Frederic Charles William Small was born August 17, 1881 in San Francisco, California. His father, Wilhelm Small, was a German immigrant who came to the U.S. in 1870. His mother, Minnie Small, was born 1847 in Scotland. She immigrated to the U.S. in 1861. His parents married in 1876. They had three children, of which only two survived infancy.
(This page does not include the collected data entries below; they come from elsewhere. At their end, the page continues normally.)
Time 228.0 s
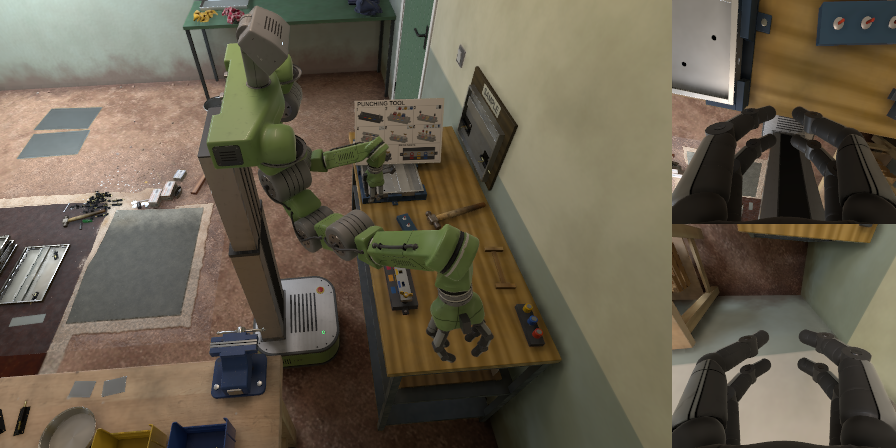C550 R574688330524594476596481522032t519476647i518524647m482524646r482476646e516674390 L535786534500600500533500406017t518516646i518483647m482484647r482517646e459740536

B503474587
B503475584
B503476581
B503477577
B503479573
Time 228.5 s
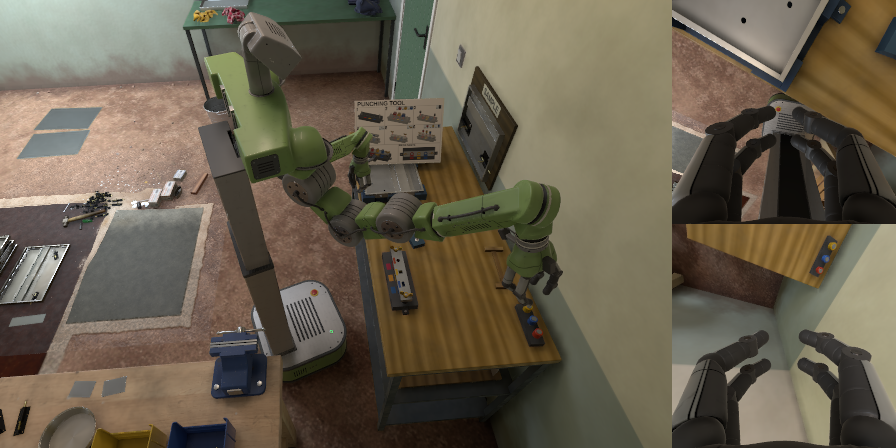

His older sister was born in 1877. They lived at 1345 Sacramento Street.
In 1887 a fourth child was born, his little sister Minnie, but died eighteen months later in 1889.
His father died in 1896.
By 1898 his older sister had married and moved away, so he lived alone with his widowed mother.
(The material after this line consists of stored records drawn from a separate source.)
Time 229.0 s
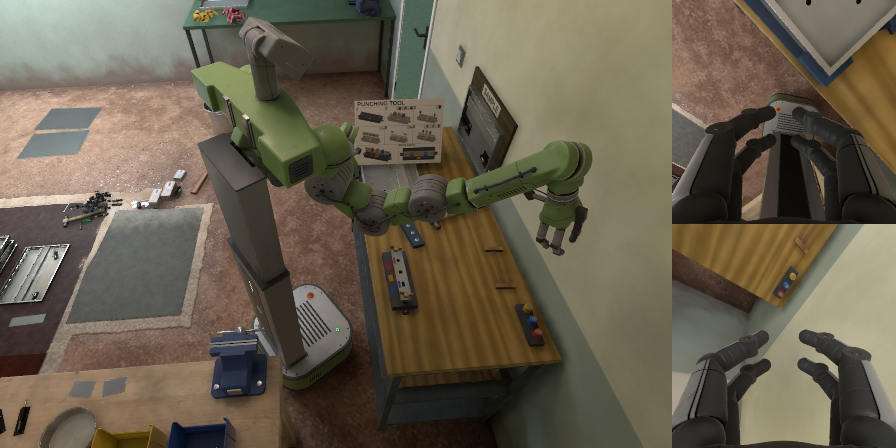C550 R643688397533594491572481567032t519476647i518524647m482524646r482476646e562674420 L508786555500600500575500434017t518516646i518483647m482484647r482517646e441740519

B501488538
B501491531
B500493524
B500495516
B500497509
He remained in San Francisco until after graduating from high school in 1900. He then studied at the San Francisco Art Institute.
In 1903 he began to draw newspaper illustrations for The San Francisco Chronicle.
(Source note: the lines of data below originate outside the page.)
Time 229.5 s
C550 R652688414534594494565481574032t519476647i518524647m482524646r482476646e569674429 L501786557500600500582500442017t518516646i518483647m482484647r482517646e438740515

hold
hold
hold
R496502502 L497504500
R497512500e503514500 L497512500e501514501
In 1905 he illustrated stories for Sunset Magazine, a monthly periodical published by the Southern Pacific Railroad Company of San Francisco, which was exclusively distributed for the entertainment of their passengers.
In 1906 San Francisco was struck by an historic earthquake and a subsequent fire that destroyed much of the city.
By 1910 he and his mother had moved to New York City to seek his fortune as a newspaper and magazine illustrator. They lived together at 148 West 105th Street in Harlem.
Within two years he was illustrating stories for the pulp magazine The All-Story. He went on to illustrate and to paint pulp magazine covers for The Argosy, The Cavalier, and Munsey's Magazine.
On June 2, 1914 he married Maude L. Oswald in a Brooklyn Civil Court ceremony. His wife was born May 24, 1894 in New York. They moved to a rented apartment at 523 Seventy-ninth Street in Brooklyn.
On August 13, 1915 they had twin daughters, Drucilla and Dolores.
Most pulp artists worked freelance and were treated as hired guns, but Fred W. Small worked full-time to illustrate pulp magazines published exclusively by Frank A. Munsey. The company offices were located at 280 Broadway on Chambers Street across from the Tweed Courthouse and City Hall in Lower Manhattan.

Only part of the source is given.